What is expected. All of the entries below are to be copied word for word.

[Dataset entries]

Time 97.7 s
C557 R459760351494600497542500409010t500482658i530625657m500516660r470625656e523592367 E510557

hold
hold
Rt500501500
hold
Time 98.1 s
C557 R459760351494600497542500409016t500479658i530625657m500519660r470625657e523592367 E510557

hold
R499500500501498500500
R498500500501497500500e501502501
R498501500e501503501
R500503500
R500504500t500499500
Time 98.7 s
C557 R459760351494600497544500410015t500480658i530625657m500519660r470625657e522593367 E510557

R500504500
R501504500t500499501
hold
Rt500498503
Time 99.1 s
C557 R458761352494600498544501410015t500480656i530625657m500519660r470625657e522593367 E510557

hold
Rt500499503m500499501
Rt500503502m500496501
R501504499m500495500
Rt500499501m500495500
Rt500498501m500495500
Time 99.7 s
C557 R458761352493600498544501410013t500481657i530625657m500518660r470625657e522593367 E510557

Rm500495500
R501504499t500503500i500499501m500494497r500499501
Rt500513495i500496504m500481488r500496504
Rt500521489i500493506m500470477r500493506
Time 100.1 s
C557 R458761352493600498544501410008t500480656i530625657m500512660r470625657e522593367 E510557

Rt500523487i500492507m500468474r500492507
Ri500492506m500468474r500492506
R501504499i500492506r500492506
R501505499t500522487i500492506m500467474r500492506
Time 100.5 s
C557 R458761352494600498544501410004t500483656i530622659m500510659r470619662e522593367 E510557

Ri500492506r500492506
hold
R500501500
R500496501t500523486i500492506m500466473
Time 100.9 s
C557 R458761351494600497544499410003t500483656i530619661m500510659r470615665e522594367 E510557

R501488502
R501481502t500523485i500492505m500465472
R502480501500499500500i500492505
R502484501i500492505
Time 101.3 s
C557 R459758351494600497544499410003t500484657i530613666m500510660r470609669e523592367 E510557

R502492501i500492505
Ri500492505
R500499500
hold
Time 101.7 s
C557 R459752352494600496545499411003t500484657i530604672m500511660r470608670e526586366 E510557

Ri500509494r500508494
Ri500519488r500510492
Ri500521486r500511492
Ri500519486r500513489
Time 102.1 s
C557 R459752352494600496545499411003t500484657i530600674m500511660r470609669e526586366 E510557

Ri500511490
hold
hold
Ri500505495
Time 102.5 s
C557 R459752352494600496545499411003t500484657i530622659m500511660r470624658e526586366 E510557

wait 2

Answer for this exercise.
Time 97.7 s
C557 R459760351494600497542500409010t500482658i530625657m500516660r470625656e523592367 E510557

hold
hold
Rt500501500
hold
Time 98.1 s
C557 R459760351494600497542500409016t500479658i530625657m500519660r470625657e523592367 E510557

hold
R499500500501498500500
R498500500501497500500e501502501
R498501500e501503501
R500503500
R500504500t500499500
Time 98.7 s
C557 R459760351494600497544500410015t500480658i530625657m500519660r470625657e522593367 E510557

R500504500
R501504500t500499501
hold
Rt500498503
Time 99.1 s
C557 R458761352494600498544501410015t500480656i530625657m500519660r470625657e522593367 E510557

hold
Rt500499503m500499501
Rt500503502m500496501
R501504499m500495500
Rt500499501m500495500
Rt500498501m500495500
Time 99.7 s
C557 R458761352493600498544501410013t500481657i530625657m500518660r470625657e522593367 E510557

Rm500495500
R501504499t500503500i500499501m500494497r500499501
Rt500513495i500496504m500481488r500496504
Rt500521489i500493506m500470477r500493506
Time 100.1 s
C557 R458761352493600498544501410008t500480656i530625657m500512660r470625657e522593367 E510557

Rt500523487i500492507m500468474r500492507
Ri500492506m500468474r500492506
R501504499i500492506r500492506
R501505499t500522487i500492506m500467474r500492506
Time 100.5 s
C557 R458761352494600498544501410004t500483656i530622659m500510659r470619662e522593367 E510557

Ri500492506r500492506
hold
R500501500
R500496501t500523486i500492506m500466473
Time 100.9 s
C557 R458761351494600497544499410003t500483656i530619661m500510659r470615665e522594367 E510557

R501488502
R501481502t500523485i500492505m500465472
R502480501500499500500i500492505
R502484501i500492505
Time 101.3 s
C557 R459758351494600497544499410003t500484657i530613666m500510660r470609669e523592367 E510557

R502492501i500492505
Ri500492505
R500499500
hold
Time 101.7 s
C557 R459752352494600496545499411003t500484657i530604672m500511660r470608670e526586366 E510557

Ri500509494r500508494
Ri500519488r500510492
Ri500521486r500511492
Ri500519486r500513489
Time 102.1 s
C557 R459752352494600496545499411003t500484657i530600674m500511660r470609669e526586366 E510557

Ri500511490
hold
hold
Ri500505495
Time 102.5 s
C557 R459752352494600496545499411003t500484657i530622659m500511660r470624658e526586366 E510557

wait 2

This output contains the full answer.